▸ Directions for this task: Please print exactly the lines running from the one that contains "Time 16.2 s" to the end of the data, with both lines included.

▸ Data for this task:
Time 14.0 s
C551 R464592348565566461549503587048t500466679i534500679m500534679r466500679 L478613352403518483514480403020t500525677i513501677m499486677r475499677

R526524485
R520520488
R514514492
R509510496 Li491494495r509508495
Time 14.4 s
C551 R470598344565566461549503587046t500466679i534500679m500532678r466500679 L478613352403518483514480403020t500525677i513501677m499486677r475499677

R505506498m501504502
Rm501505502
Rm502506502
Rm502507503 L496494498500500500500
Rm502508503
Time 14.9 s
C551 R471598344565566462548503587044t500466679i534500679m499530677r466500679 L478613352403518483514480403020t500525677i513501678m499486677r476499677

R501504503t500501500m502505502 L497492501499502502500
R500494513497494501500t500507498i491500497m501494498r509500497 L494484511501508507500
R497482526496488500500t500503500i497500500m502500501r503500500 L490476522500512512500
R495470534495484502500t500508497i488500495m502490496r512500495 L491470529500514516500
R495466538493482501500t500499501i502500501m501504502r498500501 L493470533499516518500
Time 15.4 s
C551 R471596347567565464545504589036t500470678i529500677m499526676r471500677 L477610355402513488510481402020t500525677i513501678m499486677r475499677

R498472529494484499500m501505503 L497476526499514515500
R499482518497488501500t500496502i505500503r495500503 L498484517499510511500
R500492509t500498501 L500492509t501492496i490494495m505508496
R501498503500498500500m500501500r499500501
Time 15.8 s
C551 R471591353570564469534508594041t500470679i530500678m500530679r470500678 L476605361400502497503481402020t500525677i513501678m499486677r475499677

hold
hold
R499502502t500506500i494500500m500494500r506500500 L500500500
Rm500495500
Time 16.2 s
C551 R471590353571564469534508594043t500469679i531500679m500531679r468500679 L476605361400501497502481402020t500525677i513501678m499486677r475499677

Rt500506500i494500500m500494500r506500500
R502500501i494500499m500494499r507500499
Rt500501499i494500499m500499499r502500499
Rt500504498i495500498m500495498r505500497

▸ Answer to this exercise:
Time 16.2 s
C551 R471590353571564469534508594043t500469679i531500679m500531679r468500679 L476605361400501497502481402020t500525677i513501678m499486677r475499677

Rt500506500i494500500m500494500r506500500
R502500501i494500499m500494499r507500499
Rt500501499i494500499m500499499r502500499
Rt500504498i495500498m500495498r505500497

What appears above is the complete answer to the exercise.